Antonio Cassano,Patrice Muamba e Vigor Bovolenta : tre vite per lo sport, tre destini diversi

Antonio Cassano, barese, calciatore del Milan; Patrice Muamba, anch’egli calciatore della squadra inglese del Bolton; Vigor Bovolenta, campione della pallavolo della Yoga Forlì e campione del mondo con la nazionale: tre vite unite nella passione per lo sport agonistico, tre destini, purtroppo, così diversi l’uno dall’altro.

Quel giorno di fine Ottobre 2011, quando giunse la notizia del malore del calciatore Antonio Cassano, reduce con la sua squadra, dalla vittoriosa trasferta di Roma, chi conosce bene il fantasista barese aveva capito che, quella volta, non si trattava della solita burla, del solito scherzo da mattacchione.

La diagnosi fu particolarmente seria (sofferenza cerebrale su base ischemica) e Antonio Cassano fu operato, pochi giorni dopo, il 4 Novembre : tutti noi gli abbiamo lanciato il nostro messaggio d’augurio di pronta guarigione, soprattutto come uomo, e il nostro “arrivederci”, personale invito ad un auspicato rientro dal punto di vista sportivo.Il primo passo verso quel giorno del suo ritorno sui campi di calcio è finalmente arrivato, così, simbolicamente, vogliamo abbracciare Antonio, dandogli magari un pizzicotto per averci fatto passare un brutto spavento.

Patrice Muamba non lo conoscevamo bene, prima ancora di sapere chi fosse, quale fosse il suo nome, lo abbiamo visto a terra, con accanto i medici, attorniato dai suoi compagni di squadra e dagli avversari di quel pomeriggio; in quelle immagini, abbiamo letto la disperazione di quei ragazzi giovani come lui, abbiamo visto le lacrime di speranza per lui, per Patrice.

Si dice che il suo cuore smise di battere per 78 minuti, poi tutto ricominciò, i battiti, la vita; e allora ognuno di noi si è stretto a Patrice, perchè ora lo conosciamo meglio quel ragazzone, originario del Congo, di soli 24 anni.
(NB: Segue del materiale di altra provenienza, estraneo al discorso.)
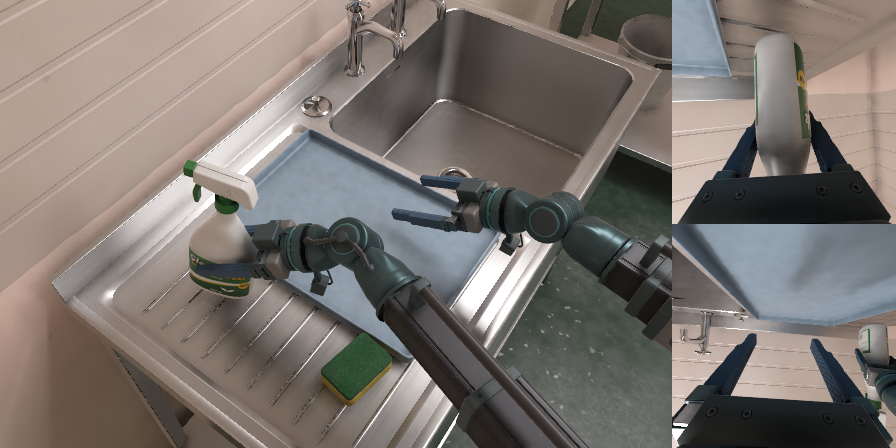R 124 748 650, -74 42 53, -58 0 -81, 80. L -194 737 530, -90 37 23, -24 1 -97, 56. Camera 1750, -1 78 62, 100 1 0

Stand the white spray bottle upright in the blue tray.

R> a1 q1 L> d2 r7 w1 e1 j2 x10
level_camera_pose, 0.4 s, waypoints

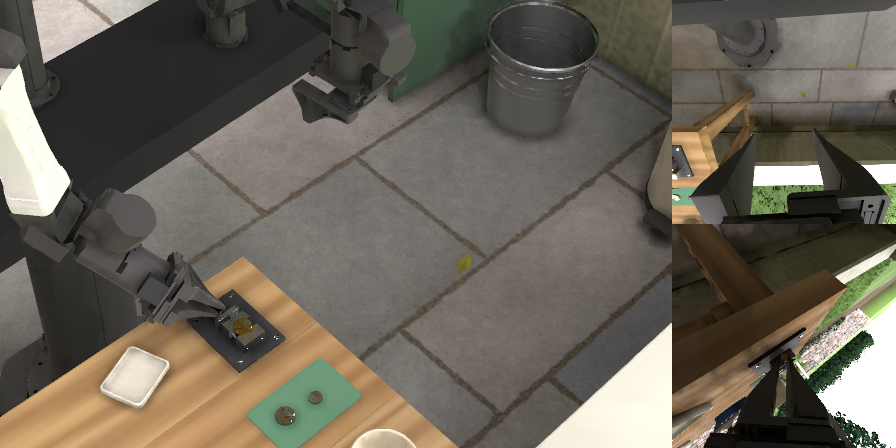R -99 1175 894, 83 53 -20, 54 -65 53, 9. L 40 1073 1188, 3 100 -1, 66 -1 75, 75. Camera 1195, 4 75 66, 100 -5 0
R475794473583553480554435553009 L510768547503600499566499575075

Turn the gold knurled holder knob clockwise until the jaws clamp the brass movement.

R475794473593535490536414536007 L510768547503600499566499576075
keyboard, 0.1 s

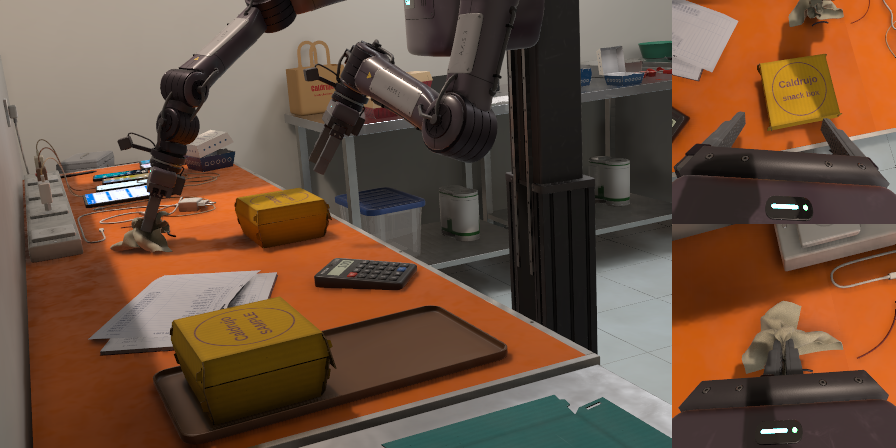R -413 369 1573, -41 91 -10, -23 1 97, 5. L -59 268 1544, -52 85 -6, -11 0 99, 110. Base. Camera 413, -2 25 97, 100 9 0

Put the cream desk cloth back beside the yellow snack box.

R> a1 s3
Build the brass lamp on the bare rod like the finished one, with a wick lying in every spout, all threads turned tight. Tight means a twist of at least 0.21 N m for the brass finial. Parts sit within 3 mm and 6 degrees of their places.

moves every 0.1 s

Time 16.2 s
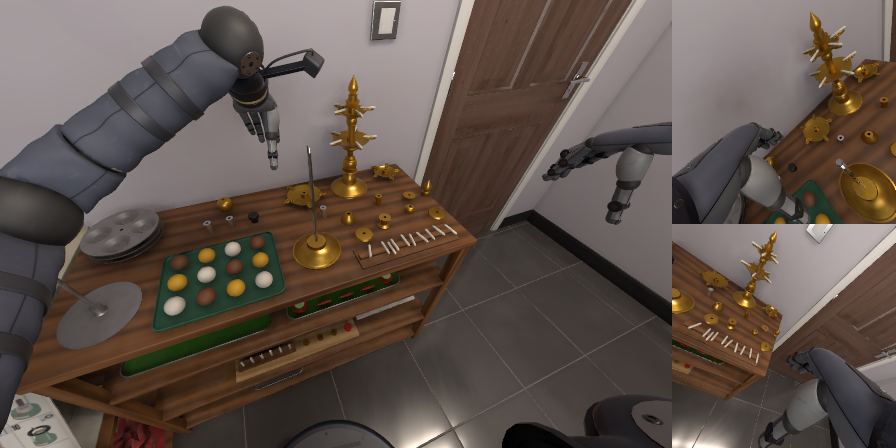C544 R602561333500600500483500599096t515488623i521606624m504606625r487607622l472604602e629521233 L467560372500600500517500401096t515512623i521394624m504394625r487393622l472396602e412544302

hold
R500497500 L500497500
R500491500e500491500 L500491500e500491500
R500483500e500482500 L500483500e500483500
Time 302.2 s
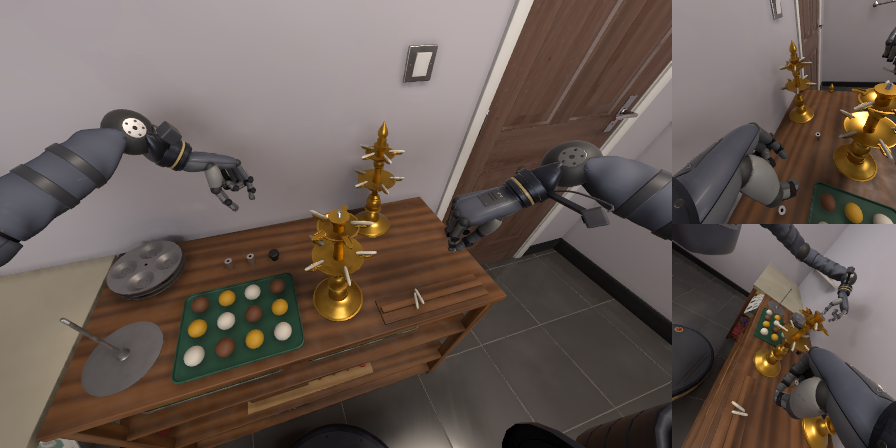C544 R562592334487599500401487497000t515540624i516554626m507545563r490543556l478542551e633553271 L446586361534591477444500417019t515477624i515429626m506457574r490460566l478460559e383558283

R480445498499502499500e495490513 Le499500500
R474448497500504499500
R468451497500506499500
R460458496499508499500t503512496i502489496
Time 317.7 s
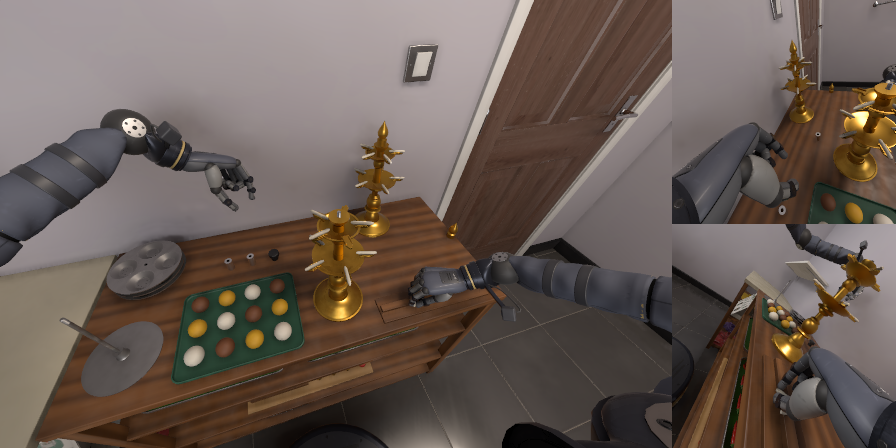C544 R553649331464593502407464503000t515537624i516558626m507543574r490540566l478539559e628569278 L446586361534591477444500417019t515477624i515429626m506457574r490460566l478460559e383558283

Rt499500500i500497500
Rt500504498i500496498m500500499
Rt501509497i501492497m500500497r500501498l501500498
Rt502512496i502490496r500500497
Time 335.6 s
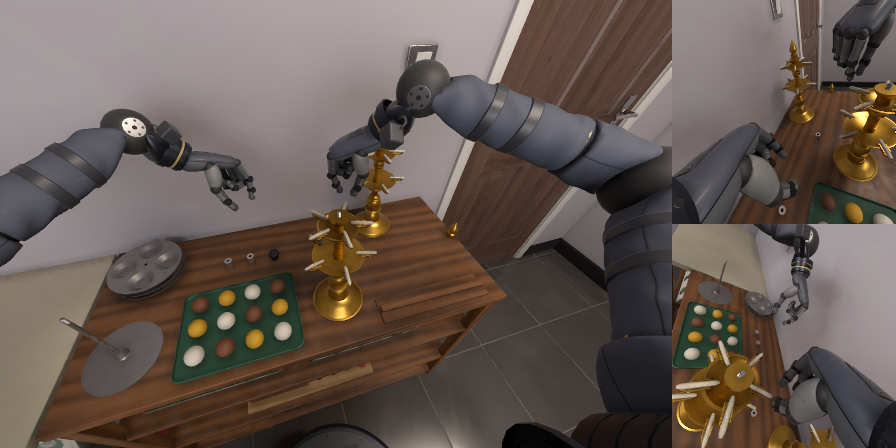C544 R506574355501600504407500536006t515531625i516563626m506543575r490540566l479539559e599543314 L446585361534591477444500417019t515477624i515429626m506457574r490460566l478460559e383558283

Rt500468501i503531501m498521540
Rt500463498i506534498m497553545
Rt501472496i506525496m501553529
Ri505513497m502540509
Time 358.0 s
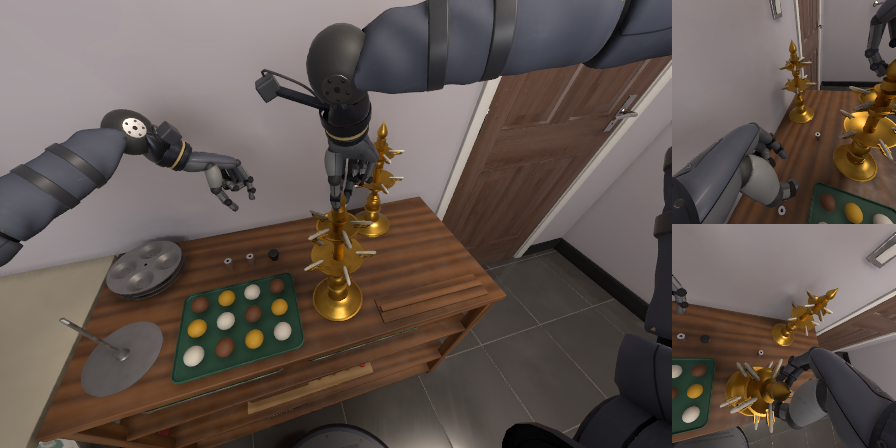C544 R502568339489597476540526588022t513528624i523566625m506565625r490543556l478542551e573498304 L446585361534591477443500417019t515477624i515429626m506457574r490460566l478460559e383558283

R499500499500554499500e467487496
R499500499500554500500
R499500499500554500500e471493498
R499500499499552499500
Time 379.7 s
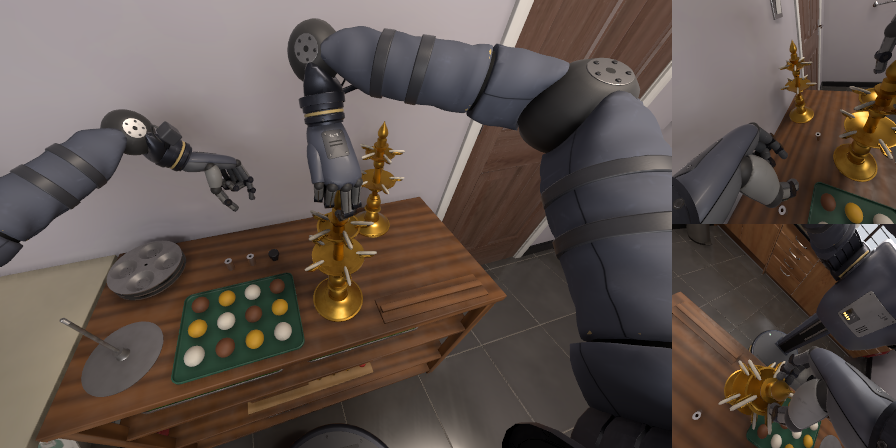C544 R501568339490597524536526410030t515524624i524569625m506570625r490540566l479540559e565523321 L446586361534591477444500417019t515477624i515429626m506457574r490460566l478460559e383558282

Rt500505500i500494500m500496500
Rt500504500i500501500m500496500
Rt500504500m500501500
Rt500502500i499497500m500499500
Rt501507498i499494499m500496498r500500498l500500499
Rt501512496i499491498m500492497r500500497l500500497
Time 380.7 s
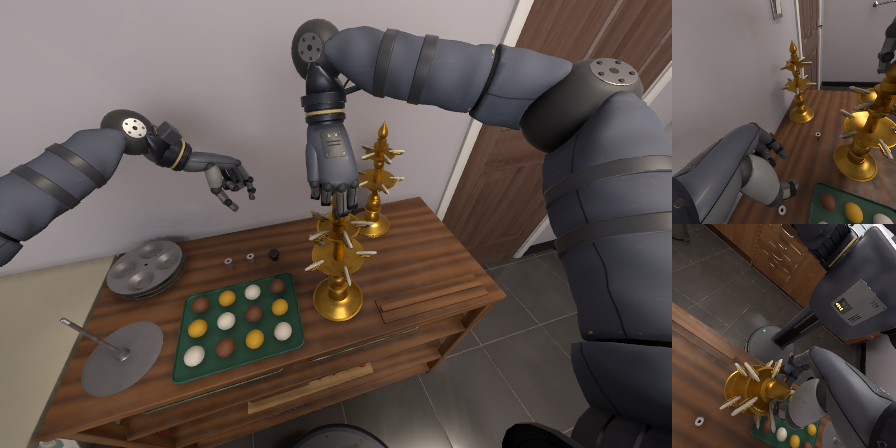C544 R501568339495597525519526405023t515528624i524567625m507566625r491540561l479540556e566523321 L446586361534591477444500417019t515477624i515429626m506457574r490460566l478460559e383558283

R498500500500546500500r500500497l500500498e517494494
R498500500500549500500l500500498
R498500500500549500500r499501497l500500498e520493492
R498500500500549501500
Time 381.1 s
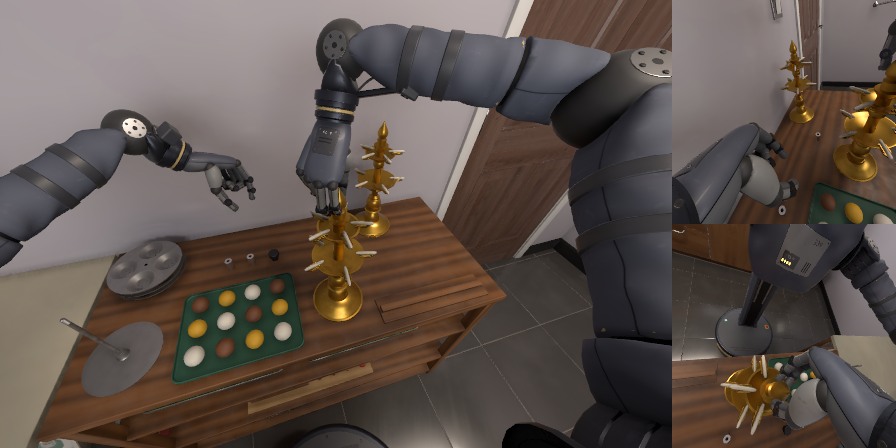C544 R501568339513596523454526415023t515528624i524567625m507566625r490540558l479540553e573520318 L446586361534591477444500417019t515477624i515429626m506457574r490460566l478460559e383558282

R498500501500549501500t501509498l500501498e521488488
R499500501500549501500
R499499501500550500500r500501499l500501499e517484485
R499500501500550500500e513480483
Lo conoscevamo Vigor, Vigor Bovolenta, perchè, insieme a lui, abbiamo gioito davanti ai televisori per le splendide vittorie che ci ha regalato con la Nazionale, quattro World League, 1 Coppa del Mondo, 2 Europei, nonché la medaglia d’argento ai giochi olimpici di Atlanta nel 1996; il tuo destino è stato diverso da quello di Antonio o di Patrice, ma lo sport ha un potere così straordinario : quello di conservare e di ricordare per sempre nella nostra mente il battito del cuore di un atleta, qualunque ne sia stato il destino.